Nearly all popular OSS licenses contain conditions. “Permissive licenses” often require users to provide notice or attribution when they distribute the OSS code. “Copyleft licenses” (e.g., the “GNU General Public License” family) can include more onerous obligations, including the requirement to make works derived from the OSS available under an open-source license.
Companies that use AI to generate code must take care to ensure they do not unknowingly incorporate snippets of third-party code made available under an OSS license. If they do, they could be liable for copyright infringement. This is particularly important for companies that develop code for use in proprietary products.
Addressing Risks Before, During, and After Coding
Companies can take three main steps to reduce OSS-related risks when using AI to generate code.
- Before coding, set some boundaries. When possible, set configuration options on the AI system to reduce the likelihood that it will generate problematic code. GitHub Copilot, for example, allows users to enable a filter that prevents the system from suggesting code that is a close or exact match to public code that is available on GitHub. Companies should also consider putting limits on the length of AI-generated code snippets that developers are allowed to use.

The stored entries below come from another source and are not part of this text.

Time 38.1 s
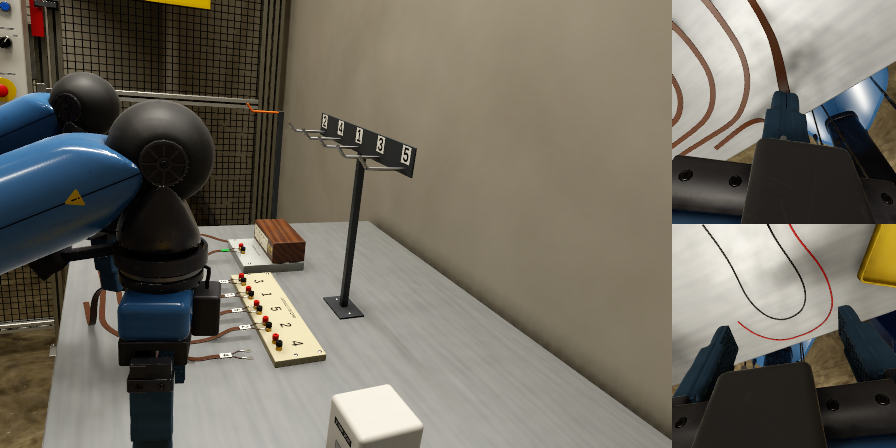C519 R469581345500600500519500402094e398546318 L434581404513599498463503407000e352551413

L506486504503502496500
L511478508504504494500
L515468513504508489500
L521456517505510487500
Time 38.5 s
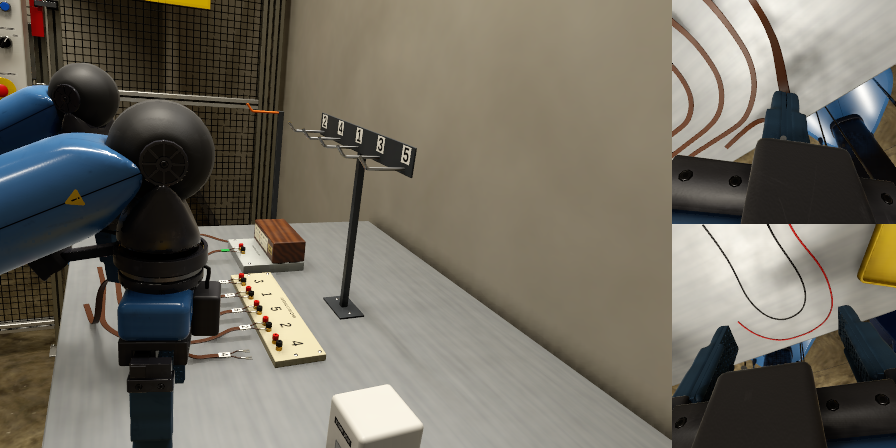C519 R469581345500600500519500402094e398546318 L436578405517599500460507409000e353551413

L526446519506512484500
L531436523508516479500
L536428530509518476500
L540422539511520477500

Smaller segments may be less likely to include third-party code that is entitled to copyright protection.
- While coding, tag code that was generated by AI. Companies should consider requiring developers to include tags in source code files to identify AI-generated code wherever it is included. This simple intervention can facilitate additional scrutiny in code reviews.

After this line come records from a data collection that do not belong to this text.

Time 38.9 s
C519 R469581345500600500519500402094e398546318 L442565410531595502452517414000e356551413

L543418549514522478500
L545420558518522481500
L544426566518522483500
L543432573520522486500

- Prior to production, use scanning tools to vet code generated by AI. Companies can deploy scanning tools to detect open-source and other third-party code that may be included in a code base. Many software composition analysis (SCA) tools can identify third-party files using hashes and open-source licenses by matching keywords, but the options for identifying unlabeled snippets of third-party code are limited. However, SCA tools that do perform snippet matching, such as Black Duck SCA and Revenera Code Insight, can accommodate generative AI use cases.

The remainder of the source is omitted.